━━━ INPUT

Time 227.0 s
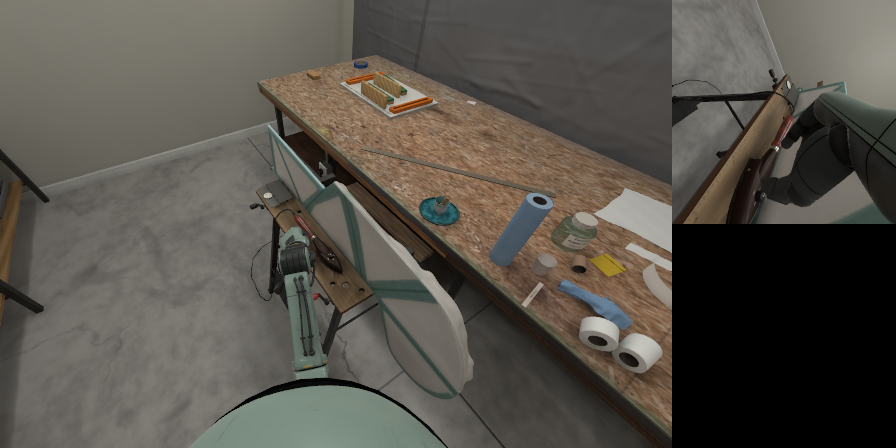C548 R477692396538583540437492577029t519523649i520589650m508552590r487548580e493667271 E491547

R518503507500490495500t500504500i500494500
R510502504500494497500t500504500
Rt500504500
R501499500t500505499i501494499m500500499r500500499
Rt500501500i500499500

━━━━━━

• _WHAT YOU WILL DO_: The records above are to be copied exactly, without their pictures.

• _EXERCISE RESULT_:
Time 227.0 s
C548 R477692396538583540437492577029t519523649i520589650m508552590r487548580e493667271 E491547

R518503507500490495500t500504500i500494500
R510502504500494497500t500504500
Rt500504500
R501499500t500505499i501494499m500500499r500500499
Rt500501500i500499500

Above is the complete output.